I sat by his bedside.

I’d sat beside him since I’d killed Drake and returned to the hospital.

Another night and I hadn’t slept.

A new dawn and still Sully didn’t wake.

I’d stayed vigil beside him, but I hadn’t reached out to touch his hand.

Something held me back.

Anger perhaps?

Confusion?

Fear?

I was angry because he’d proven to be even more coldblooded than I thought.

I was confused that I could ignore such things because I loved him.

And I was afraid he would die, regardless of me taking his brother’s life on his behalf.

And I’m lonely.

So, so lonely.

I missed him.

I was lost without him.

I was tired of having to be strong, and knew the chance of any peaceful rest was far, far away.

I couldn’t rest until he was awake.

I couldn’t trust that he would still be here while I slept, almost as if we were tethered by a string that kept him from falling deeper into a soundless abyss.

I promised I would do whatever it took to keep him safe and alive, even if it meant sitting in a hospital chair in a snowy city for the rest of my life.

Closing my eyes, I flinched as images of him suffering a heart attack found me again.

His grunt of agony.

The thud when he fell.

His final gasp.

No!

I tore them open, focusing on his slack, handsome face.

I needed a distraction.

Or a sedative.

The phone ringing sliced through the heavy dawn silence.

I snatched the phone gratefully. “Dr Campbell?”

“Yes, hi. How’re you holding up, Eleanor?”

I cleared my throat, keeping myself cool and brave. “I’m fine. Sully is still asleep. The doctor popped in an hour ago to assure me it’s perfectly natural for a body to shut down after such an event and told me I just need to be patient.” I balled my hand in my lap. “The thing is...he’s fading. Don’t ask me how I know...I just do. I feel it. He’s not got anything to fight for here.”

“He’s got you.”

“It’s not enough.”

“You’re more than enough.”

“He needs to go home.”

He paused before saying, “It so happens that I agree with you.”

I sat taller. “You do? Is it possible?”

“Sinclair’s bank balance is going to take a serious hit with the exorbitant cost of such medical repatriation, but yes...it’s possible. I’ve arranged a special charter and purchased the time of his current doctors to make the journey with him.”

“When?”

“Tonight. If he remains stable for another twelve hours, they’re satisfied to take the risk transporting him.”

My heart pounded.

Home.

Islands and sunshine and Skittles.

“It will help. I know it will.”

“It might.” His voice turned sceptical but honest. “You have to prepare yourself, though, Eleanor. He might not survive the journey. He might go into cardiac arrest again and not return.”

“He might do that here.”

“That’s true. I’ve informed the doctors of the ingredients and side effects of Tritec-87. Hopefully, they’ll be able to adjust his treatment accordingly until he lands on home soil...or sand, as the case may be.”
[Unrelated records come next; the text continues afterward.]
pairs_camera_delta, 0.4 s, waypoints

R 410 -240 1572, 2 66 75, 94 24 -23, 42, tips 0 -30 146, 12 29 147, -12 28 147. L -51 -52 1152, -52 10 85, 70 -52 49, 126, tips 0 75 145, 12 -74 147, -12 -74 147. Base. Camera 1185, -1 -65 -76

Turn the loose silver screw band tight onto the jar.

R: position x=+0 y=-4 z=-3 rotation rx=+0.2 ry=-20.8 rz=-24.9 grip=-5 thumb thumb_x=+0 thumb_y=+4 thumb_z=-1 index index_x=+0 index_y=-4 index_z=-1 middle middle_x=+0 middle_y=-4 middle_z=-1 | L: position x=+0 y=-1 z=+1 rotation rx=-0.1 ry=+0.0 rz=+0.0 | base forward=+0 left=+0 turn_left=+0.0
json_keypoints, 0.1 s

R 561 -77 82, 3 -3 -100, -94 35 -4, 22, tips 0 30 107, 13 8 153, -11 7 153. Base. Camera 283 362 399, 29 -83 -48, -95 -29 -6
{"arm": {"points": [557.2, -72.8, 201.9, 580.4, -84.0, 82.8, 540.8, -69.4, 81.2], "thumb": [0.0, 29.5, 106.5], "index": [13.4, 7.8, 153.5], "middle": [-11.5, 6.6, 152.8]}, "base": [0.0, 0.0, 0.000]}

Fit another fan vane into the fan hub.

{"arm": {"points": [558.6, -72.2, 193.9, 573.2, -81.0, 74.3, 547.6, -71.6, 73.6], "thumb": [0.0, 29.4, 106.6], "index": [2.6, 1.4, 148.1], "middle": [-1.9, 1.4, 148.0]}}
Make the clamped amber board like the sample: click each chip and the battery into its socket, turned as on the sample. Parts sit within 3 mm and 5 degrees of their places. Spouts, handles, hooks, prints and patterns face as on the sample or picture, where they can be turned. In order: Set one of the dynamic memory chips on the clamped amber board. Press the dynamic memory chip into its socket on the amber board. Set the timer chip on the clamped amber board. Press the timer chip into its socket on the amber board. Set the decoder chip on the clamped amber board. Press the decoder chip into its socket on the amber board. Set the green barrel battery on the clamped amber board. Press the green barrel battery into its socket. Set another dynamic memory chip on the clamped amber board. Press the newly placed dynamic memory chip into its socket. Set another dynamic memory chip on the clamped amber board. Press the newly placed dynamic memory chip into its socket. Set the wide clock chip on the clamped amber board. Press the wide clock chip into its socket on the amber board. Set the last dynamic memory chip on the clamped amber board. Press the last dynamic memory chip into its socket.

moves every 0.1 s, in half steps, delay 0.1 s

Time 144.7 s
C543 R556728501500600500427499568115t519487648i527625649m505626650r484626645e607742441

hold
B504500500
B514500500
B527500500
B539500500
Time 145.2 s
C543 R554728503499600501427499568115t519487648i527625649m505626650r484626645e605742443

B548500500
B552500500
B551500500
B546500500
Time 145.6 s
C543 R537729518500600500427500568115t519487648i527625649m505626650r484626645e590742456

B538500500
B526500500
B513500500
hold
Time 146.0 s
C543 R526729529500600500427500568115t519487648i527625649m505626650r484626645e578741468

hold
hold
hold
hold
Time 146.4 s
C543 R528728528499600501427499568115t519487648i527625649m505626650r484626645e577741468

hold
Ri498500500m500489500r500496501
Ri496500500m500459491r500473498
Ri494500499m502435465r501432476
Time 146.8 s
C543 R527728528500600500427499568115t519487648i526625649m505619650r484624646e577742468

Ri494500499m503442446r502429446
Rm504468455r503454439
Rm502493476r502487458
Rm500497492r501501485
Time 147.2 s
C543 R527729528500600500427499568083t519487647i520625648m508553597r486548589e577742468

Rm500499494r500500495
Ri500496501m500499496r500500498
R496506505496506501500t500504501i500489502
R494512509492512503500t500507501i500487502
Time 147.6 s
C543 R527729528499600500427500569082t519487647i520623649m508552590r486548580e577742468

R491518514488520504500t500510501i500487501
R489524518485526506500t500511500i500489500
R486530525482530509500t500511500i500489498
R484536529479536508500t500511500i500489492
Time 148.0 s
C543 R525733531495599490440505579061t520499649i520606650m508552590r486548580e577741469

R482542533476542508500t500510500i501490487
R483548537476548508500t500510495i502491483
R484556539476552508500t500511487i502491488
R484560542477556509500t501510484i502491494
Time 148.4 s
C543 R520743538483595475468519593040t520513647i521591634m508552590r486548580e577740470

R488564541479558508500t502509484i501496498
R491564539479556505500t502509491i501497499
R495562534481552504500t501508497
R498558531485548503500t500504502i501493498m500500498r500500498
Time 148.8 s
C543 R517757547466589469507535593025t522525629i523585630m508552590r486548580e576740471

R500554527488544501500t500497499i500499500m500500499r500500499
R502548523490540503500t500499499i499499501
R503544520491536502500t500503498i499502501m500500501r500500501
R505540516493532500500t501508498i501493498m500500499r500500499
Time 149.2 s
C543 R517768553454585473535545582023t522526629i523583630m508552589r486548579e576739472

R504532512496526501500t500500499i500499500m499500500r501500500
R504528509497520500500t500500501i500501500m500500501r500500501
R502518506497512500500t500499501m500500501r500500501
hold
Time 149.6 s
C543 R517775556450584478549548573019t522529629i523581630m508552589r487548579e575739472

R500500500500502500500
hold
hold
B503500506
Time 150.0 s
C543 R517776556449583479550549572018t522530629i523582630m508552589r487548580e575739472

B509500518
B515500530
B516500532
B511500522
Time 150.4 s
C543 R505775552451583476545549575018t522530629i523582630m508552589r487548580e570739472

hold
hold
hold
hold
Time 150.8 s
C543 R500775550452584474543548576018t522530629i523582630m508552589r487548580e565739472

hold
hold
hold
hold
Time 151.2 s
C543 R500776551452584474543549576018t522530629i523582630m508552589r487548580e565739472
I closed my eyes, bowing my head. “Thank you, Doctor.”

“Don’t thank me yet. This might be a suicide mission.”

Needing a distraction before my mind raced with all the things that could go wrong, I asked, “How’s Jess? Skittles? Cal?”

Dr Campbell sighed. “Cal is operational, Skittles is healing, and Jess...she’s holding on. I hope for both our sakes that Sinclair handles his upcoming journey and Jess wakes soon. I’ll call you again when it’s time to leave. For now, rest and get ready for the longest trip of your life.”